One of her professors saw what she was going through and handed her a brochure on the Peace Corps. She applied, interviewed, and spent the next 4 years in the Philippines in the PC helping villagers build fishponds and other structures. After her PC commitment, she stayed in the Philippines for two more years with her husband and a bit later, their daughter.

When her and her DH and DD moved from the Philippines, she had no desire to go into Engineering. Instead, she went back to school and got her teaching degree and became a math and science teacher. Later she became a principal.

My sister and I both talk about the depression we both felt in college but our mom didn't believe in depression or any other mental illness. My sister credits her professor for saving her life by handing her that brochure.

While the Peace Corps may and probably not what your son wants, there maybe something else not related to engineering that help him figure out what he wants to do.

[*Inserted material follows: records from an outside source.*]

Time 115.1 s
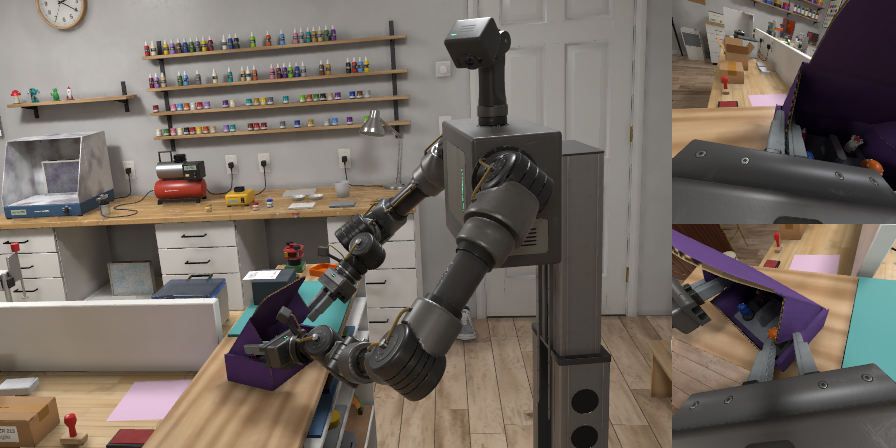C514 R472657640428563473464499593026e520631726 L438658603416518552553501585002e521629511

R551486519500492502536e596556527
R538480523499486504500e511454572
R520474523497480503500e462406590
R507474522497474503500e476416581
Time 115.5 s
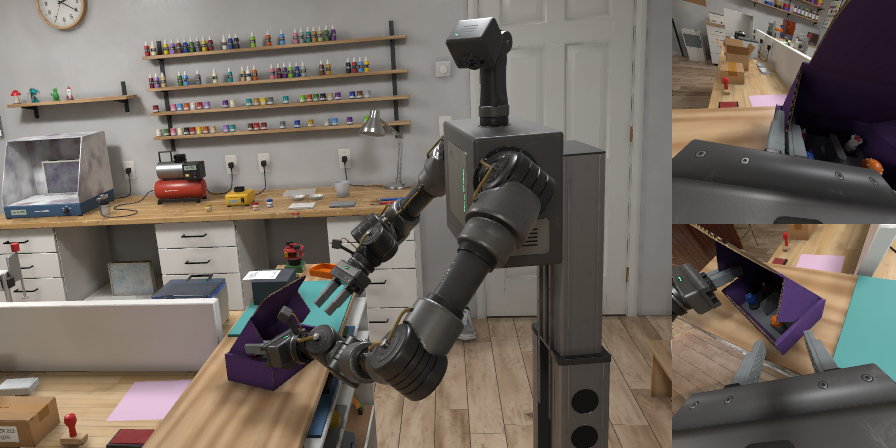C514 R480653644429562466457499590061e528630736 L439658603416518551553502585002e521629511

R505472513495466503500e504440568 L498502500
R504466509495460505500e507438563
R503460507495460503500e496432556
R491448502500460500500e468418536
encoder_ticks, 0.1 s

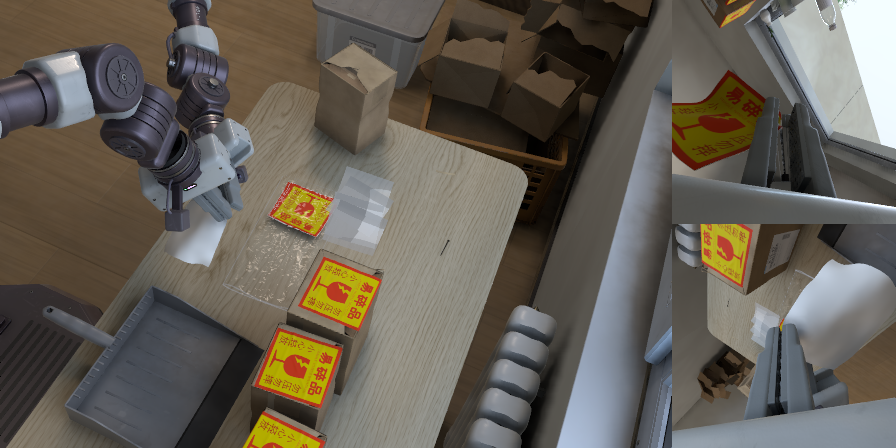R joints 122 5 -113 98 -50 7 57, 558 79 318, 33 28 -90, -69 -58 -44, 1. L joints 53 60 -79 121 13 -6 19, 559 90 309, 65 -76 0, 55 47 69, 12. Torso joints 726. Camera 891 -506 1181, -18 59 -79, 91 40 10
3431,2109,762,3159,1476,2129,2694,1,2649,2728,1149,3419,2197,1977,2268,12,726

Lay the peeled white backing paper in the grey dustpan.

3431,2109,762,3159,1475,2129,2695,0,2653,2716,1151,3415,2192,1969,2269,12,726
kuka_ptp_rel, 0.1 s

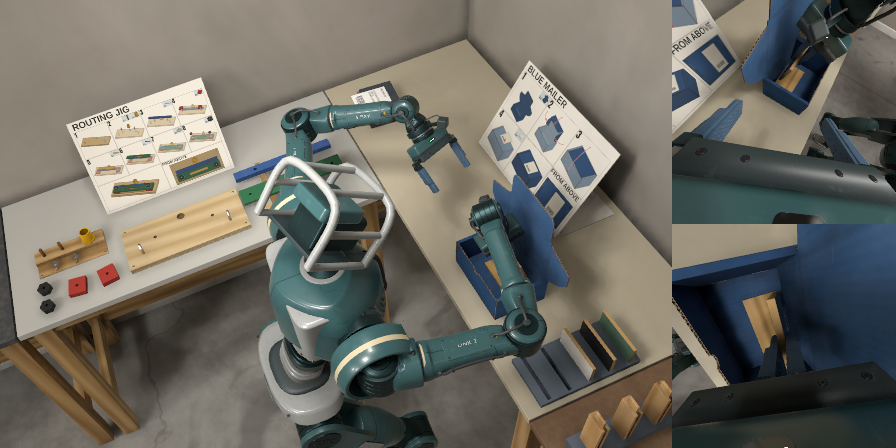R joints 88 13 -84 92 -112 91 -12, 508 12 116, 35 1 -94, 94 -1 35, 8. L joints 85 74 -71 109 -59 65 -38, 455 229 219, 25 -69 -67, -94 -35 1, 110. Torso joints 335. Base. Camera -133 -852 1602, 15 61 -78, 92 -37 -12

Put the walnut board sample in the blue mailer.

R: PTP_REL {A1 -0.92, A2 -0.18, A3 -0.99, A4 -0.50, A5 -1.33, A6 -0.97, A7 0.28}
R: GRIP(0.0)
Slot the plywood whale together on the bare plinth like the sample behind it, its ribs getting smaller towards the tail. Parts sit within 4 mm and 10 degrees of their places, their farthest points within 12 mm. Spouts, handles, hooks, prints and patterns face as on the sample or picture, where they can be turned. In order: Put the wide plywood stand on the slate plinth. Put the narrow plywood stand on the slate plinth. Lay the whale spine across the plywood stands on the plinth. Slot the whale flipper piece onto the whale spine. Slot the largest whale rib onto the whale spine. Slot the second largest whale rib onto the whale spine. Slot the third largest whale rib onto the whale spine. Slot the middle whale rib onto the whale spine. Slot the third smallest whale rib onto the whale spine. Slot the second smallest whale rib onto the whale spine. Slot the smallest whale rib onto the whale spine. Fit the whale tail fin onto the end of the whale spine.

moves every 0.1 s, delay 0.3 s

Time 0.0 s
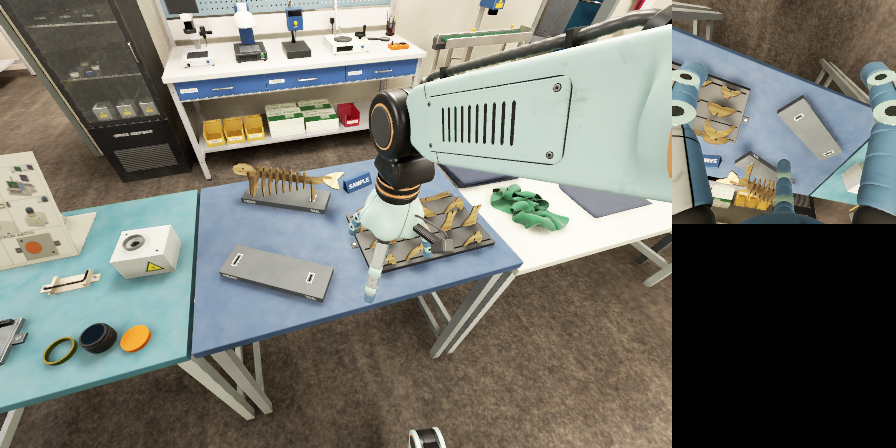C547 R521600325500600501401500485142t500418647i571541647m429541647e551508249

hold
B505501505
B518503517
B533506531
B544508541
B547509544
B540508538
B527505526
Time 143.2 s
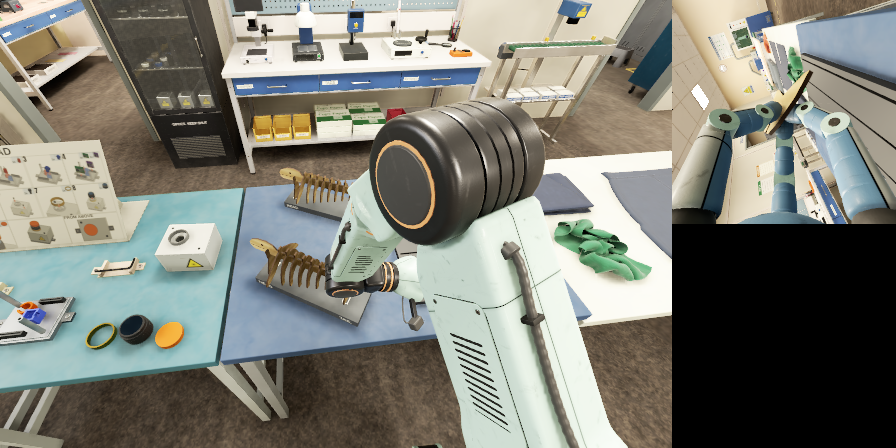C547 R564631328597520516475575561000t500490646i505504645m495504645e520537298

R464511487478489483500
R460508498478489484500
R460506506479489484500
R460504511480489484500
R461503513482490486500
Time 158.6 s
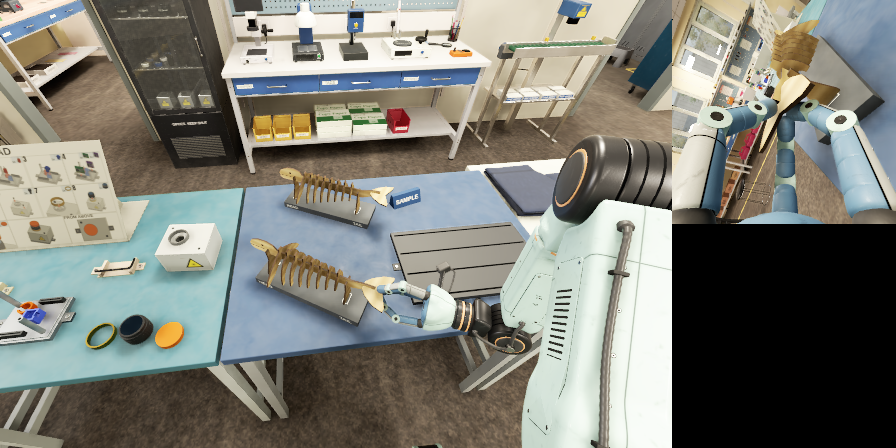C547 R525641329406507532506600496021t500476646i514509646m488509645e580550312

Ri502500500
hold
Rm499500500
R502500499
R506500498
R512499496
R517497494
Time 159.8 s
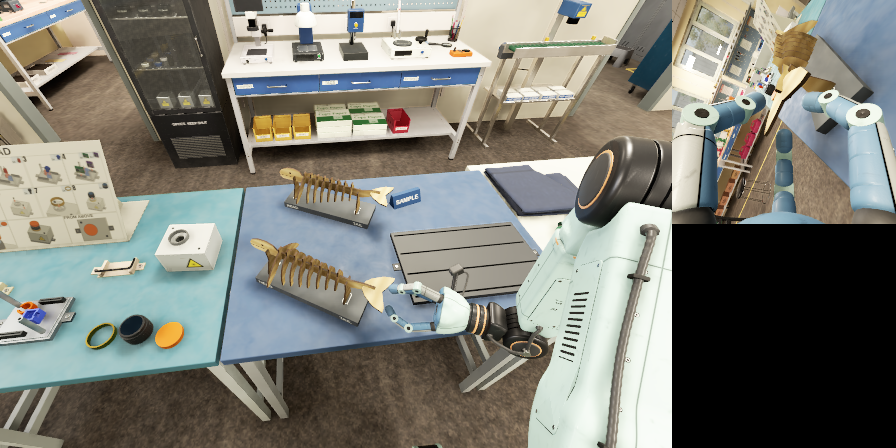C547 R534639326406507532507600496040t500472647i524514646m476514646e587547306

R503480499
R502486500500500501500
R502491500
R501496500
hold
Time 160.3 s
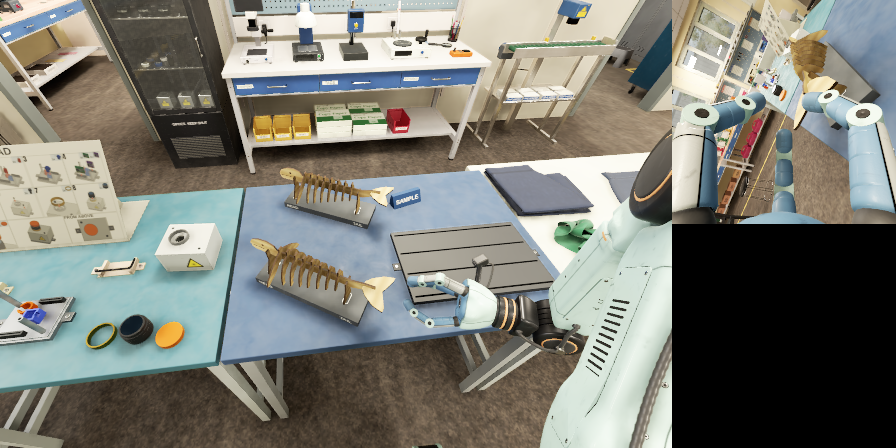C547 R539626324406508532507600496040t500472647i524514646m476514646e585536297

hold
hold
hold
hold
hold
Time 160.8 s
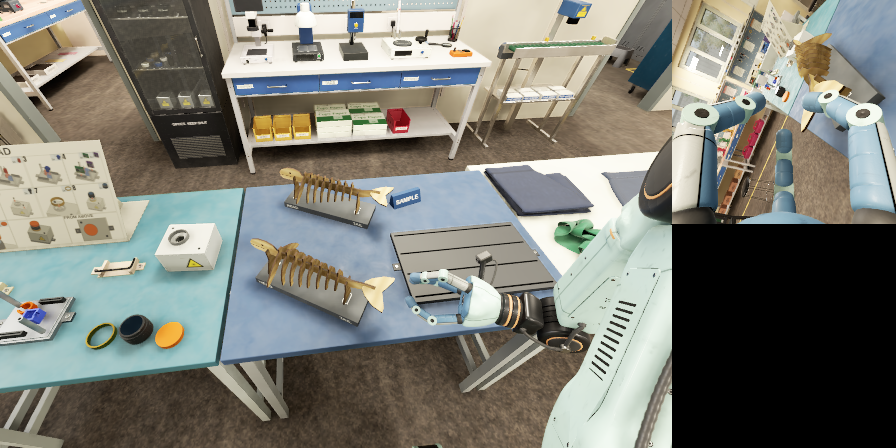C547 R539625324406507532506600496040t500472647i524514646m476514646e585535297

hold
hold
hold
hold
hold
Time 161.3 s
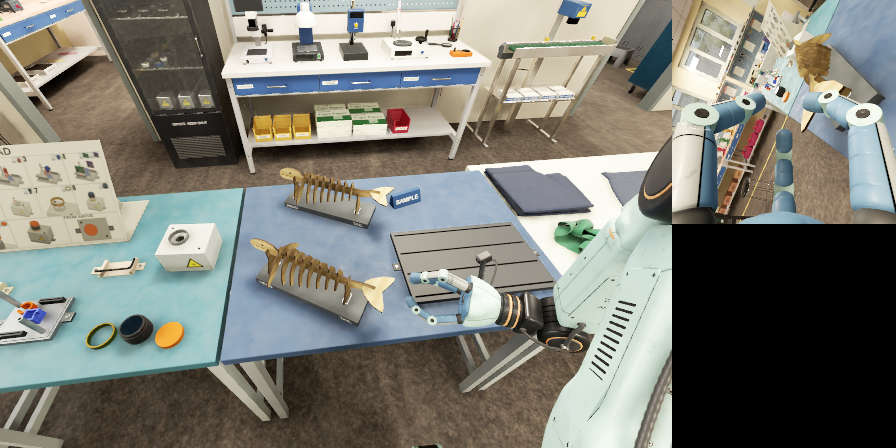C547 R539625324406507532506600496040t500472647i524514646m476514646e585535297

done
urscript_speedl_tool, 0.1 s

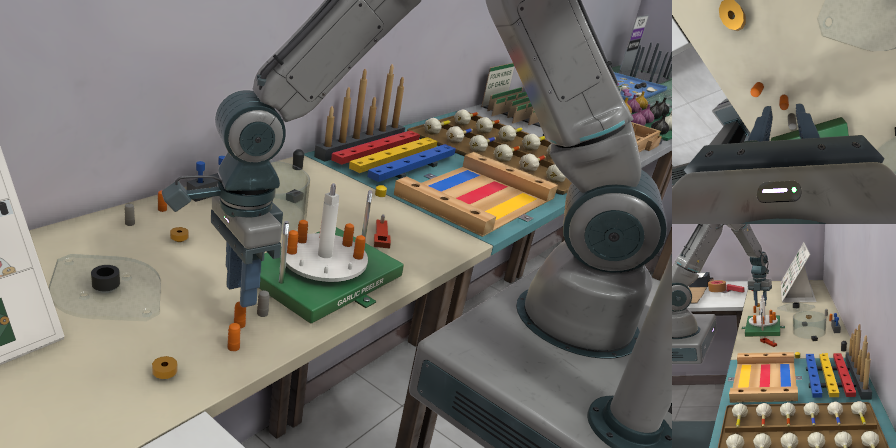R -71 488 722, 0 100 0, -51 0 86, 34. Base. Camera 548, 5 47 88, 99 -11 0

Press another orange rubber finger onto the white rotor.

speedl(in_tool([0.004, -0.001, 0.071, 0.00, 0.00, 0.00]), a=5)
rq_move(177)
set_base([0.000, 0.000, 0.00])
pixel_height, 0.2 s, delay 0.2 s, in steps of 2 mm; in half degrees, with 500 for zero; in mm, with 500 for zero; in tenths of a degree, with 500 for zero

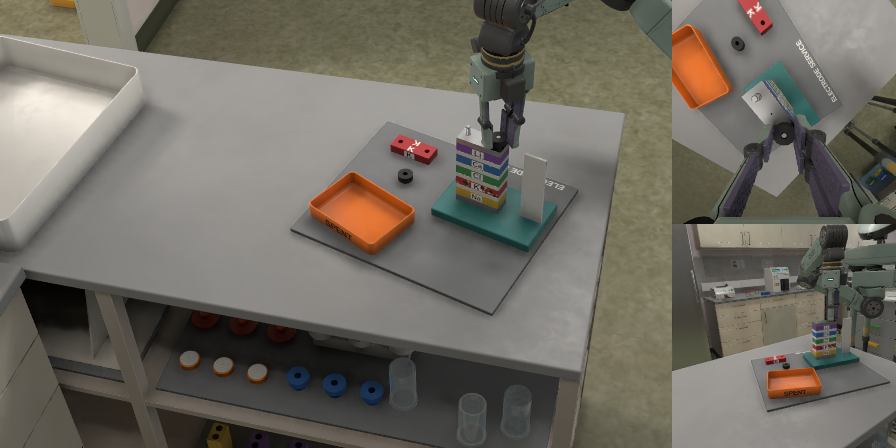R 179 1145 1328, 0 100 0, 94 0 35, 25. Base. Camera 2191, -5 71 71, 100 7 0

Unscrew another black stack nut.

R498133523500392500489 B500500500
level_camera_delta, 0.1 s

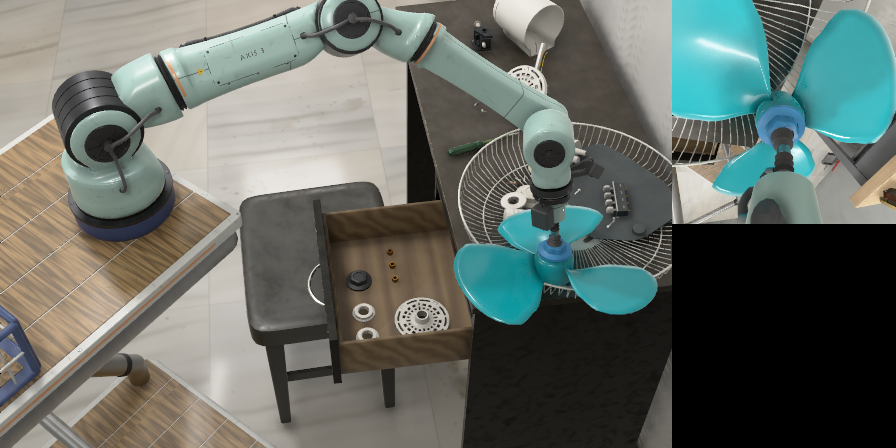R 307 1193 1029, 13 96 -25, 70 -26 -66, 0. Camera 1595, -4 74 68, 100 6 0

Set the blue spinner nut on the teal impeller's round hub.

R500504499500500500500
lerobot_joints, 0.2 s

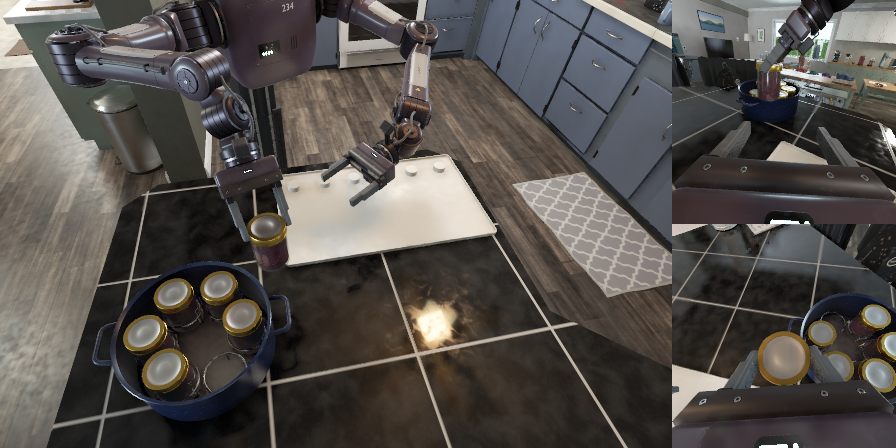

Can he use any of his classes to help him get an emergency teaching license in math or science? Someone mentioned Teach for America. My friend's son did TfA and loved it.

As other have said, look at government positions.

Public school districts also need computer engineers. While the pay may be lower than public sector, there are many benefits to working for a school district.

The unknown is terrifying, even for those of us who are way older than a college senior (retiring was terrifying for me because of the unknown). Encouraging him, like we can see that you are, will help him with the baby steps. Looking beyond the typical Computer Engineering position may be what he needs to get started. He just needs a door to open to those out of the box ideas.